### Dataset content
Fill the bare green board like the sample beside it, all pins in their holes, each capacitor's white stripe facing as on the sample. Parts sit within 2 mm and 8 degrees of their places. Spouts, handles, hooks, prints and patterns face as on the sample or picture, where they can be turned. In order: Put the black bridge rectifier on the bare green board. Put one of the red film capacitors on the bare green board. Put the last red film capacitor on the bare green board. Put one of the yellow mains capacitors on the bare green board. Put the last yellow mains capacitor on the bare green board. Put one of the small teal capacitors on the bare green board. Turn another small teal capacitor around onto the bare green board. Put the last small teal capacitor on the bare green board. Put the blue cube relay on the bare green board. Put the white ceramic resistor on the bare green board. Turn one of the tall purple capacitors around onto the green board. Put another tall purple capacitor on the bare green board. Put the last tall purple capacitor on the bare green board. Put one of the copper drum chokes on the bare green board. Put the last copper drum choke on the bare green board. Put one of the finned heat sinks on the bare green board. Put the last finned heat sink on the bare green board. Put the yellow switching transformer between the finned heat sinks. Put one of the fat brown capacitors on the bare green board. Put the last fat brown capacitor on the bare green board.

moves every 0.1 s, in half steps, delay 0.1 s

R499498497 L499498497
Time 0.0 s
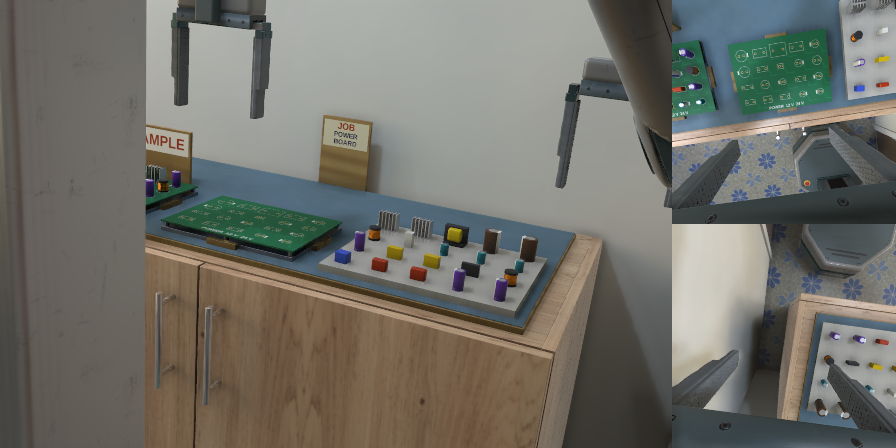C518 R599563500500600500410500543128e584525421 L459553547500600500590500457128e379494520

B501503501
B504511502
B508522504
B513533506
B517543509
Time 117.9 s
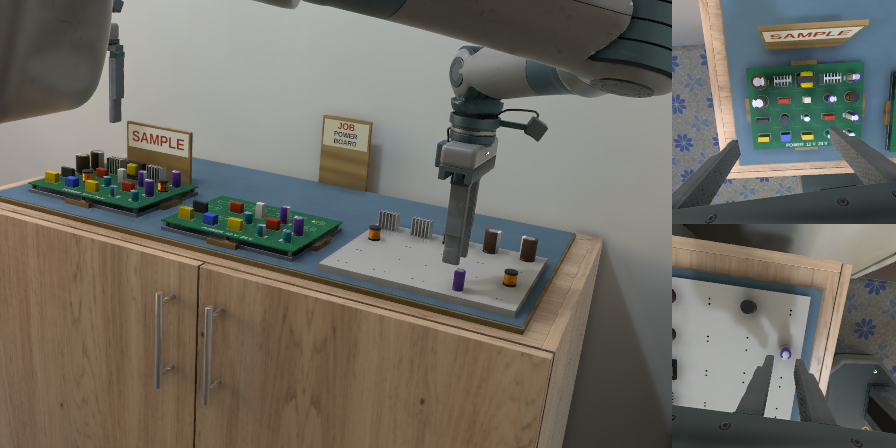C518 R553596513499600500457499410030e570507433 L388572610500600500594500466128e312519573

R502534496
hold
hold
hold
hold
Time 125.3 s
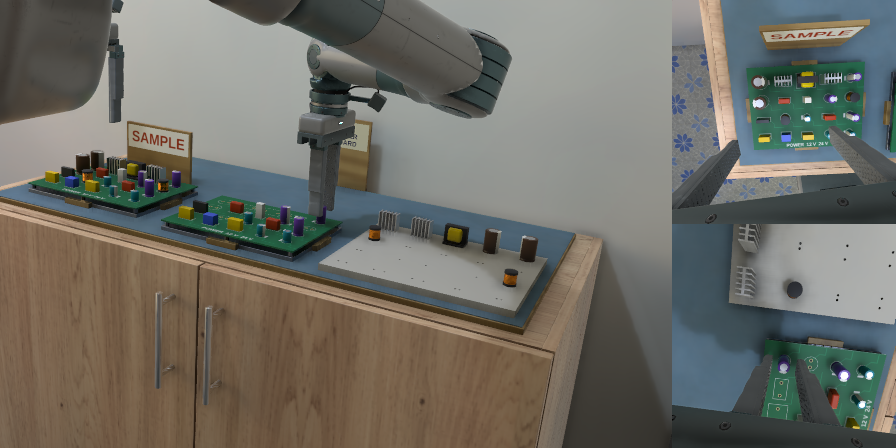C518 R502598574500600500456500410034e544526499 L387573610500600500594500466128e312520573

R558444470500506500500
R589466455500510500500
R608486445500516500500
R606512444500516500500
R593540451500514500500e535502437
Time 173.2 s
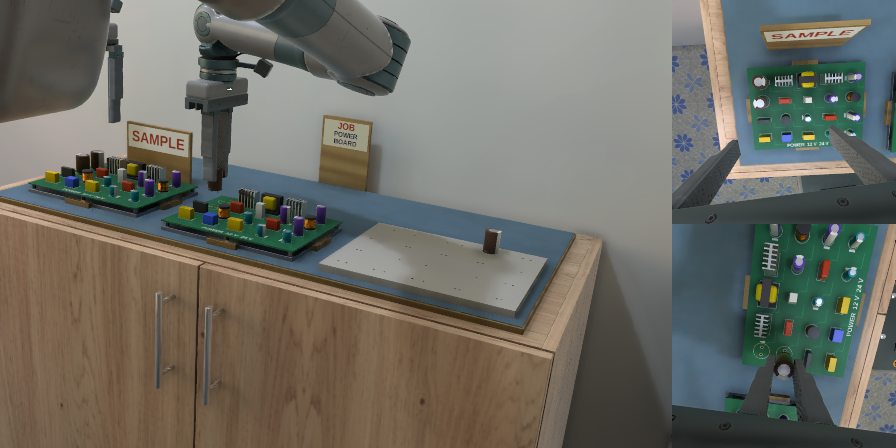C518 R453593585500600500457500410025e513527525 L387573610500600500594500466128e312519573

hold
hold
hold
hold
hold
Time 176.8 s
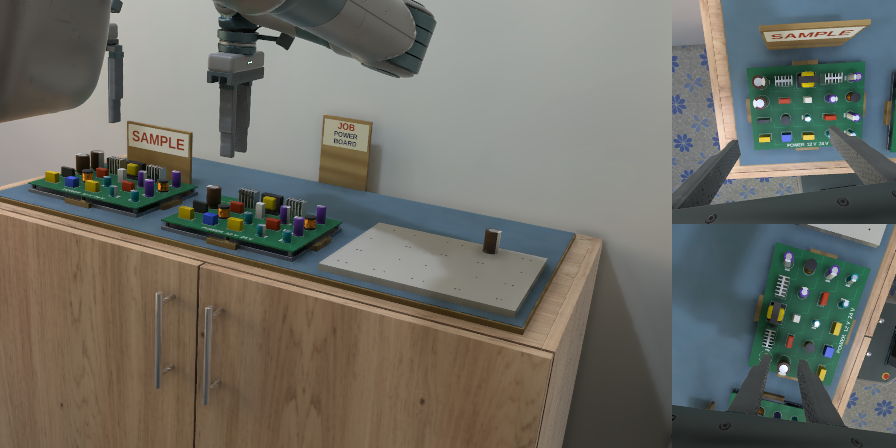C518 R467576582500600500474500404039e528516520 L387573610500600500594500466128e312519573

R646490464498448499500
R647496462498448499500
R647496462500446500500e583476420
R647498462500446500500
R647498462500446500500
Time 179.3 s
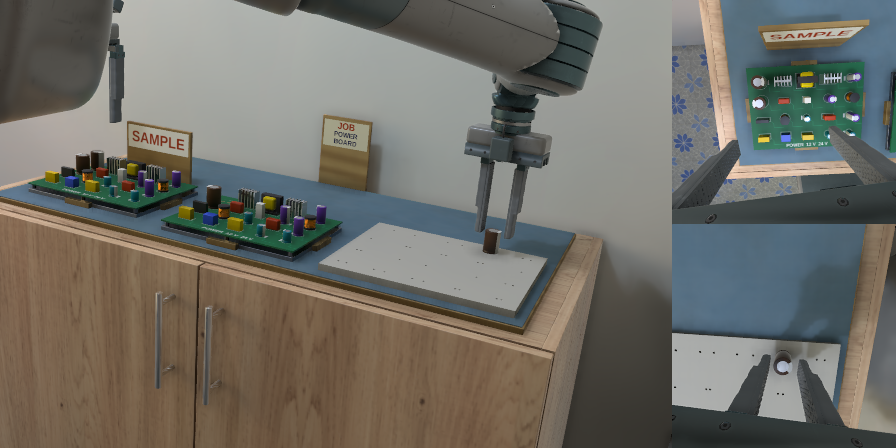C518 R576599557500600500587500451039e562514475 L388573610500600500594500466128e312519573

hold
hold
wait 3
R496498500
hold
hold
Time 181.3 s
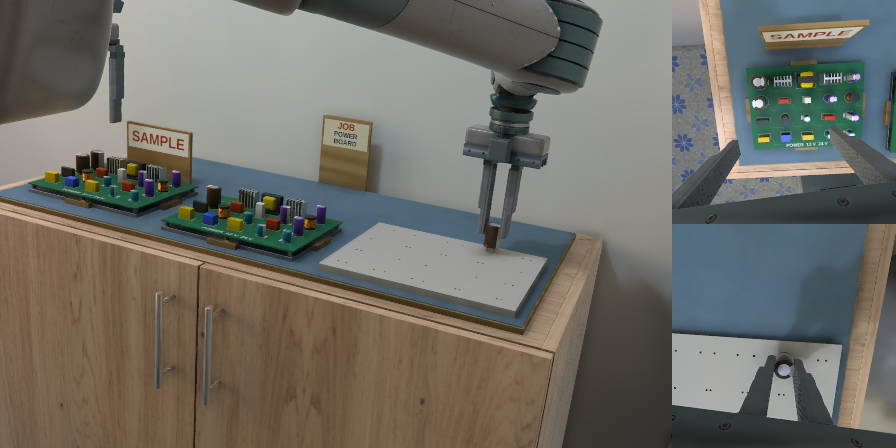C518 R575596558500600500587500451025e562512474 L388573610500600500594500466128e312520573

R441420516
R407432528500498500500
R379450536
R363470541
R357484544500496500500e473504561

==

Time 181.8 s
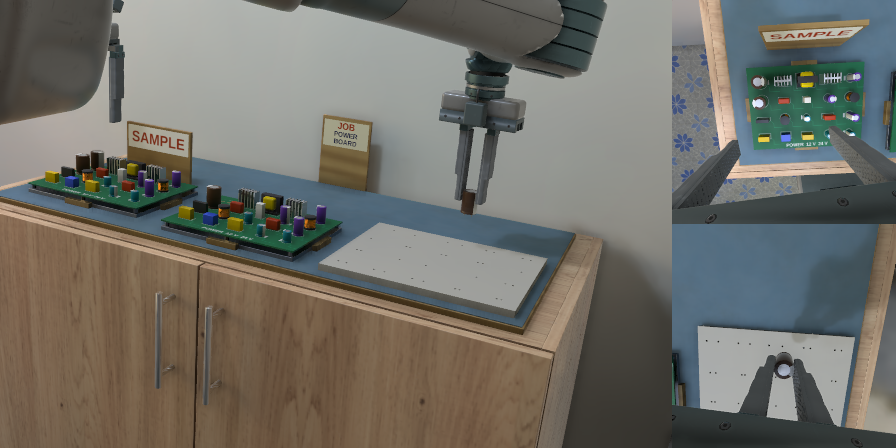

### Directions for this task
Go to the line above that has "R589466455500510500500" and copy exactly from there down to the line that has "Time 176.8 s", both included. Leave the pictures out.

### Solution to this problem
R589466455500510500500
R608486445500516500500
R606512444500516500500
R593540451500514500500e535502437
Time 173.2 s
C518 R453593585500600500457500410025e513527525 L387573610500600500594500466128e312519573

hold
hold
hold
hold
hold
Time 176.8 s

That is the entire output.